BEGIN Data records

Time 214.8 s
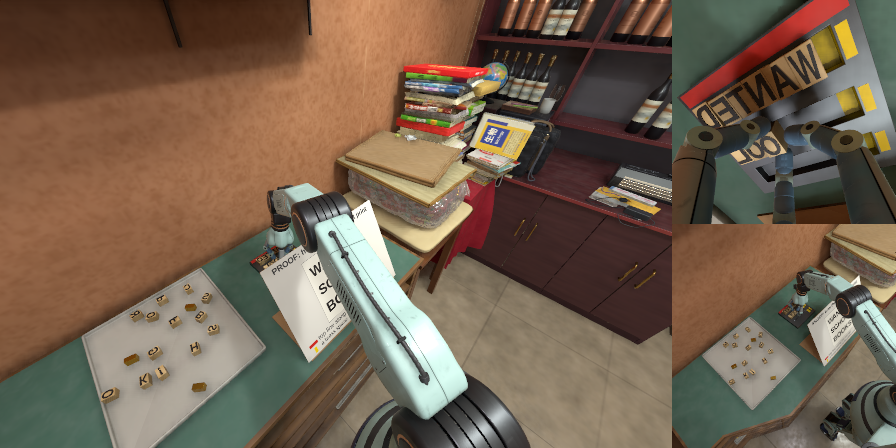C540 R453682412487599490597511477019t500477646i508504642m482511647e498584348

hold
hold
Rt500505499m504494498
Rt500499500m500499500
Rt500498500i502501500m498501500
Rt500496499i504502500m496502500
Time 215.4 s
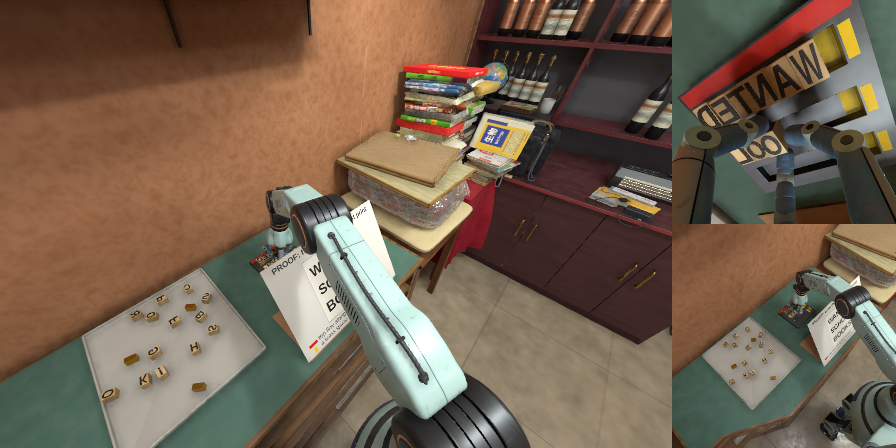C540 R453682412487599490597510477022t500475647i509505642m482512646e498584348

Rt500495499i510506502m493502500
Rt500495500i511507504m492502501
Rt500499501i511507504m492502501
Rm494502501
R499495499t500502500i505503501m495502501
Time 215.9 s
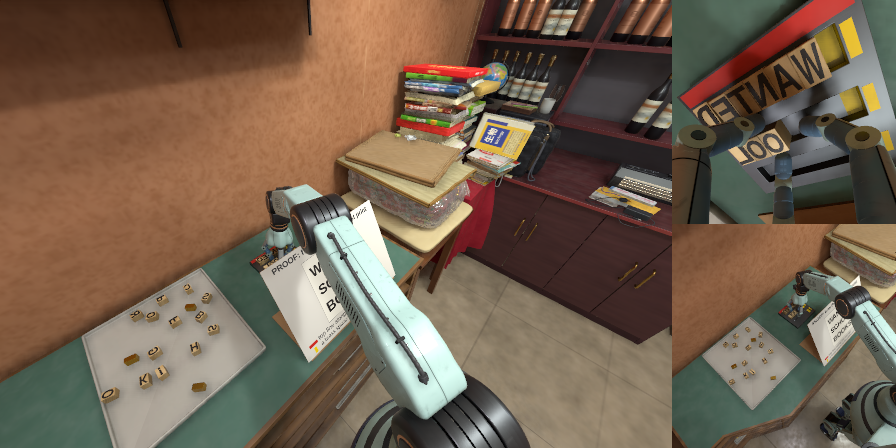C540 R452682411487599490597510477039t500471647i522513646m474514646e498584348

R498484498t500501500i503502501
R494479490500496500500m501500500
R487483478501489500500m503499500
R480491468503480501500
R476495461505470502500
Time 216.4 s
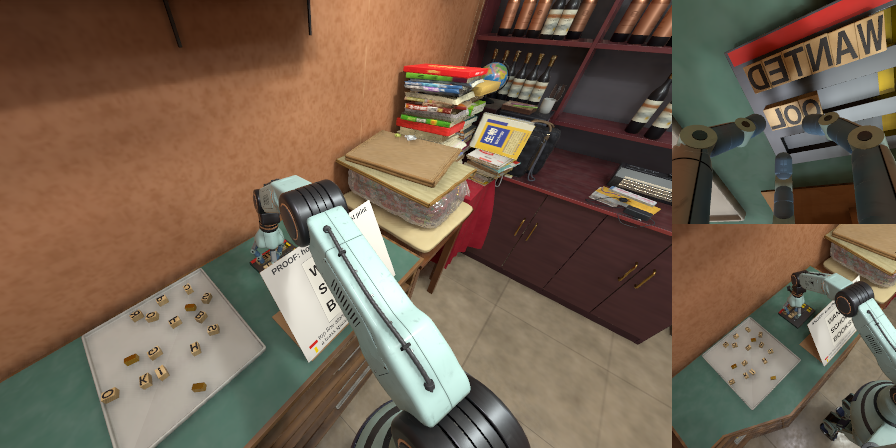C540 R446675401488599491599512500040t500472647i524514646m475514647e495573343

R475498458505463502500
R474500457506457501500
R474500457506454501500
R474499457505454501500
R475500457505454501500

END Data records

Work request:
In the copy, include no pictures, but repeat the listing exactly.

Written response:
Time 214.8 s
C540 R453682412487599490597511477019t500477646i508504642m482511647e498584348

hold
hold
Rt500505499m504494498
Rt500499500m500499500
Rt500498500i502501500m498501500
Rt500496499i504502500m496502500
Time 215.4 s
C540 R453682412487599490597510477022t500475647i509505642m482512646e498584348

Rt500495499i510506502m493502500
Rt500495500i511507504m492502501
Rt500499501i511507504m492502501
Rm494502501
R499495499t500502500i505503501m495502501
Time 215.9 s
C540 R452682411487599490597510477039t500471647i522513646m474514646e498584348

R498484498t500501500i503502501
R494479490500496500500m501500500
R487483478501489500500m503499500
R480491468503480501500
R476495461505470502500
Time 216.4 s
C540 R446675401488599491599512500040t500472647i524514646m475514647e495573343

R475498458505463502500
R474500457506457501500
R474500457506454501500
R474499457505454501500
R475500457505454501500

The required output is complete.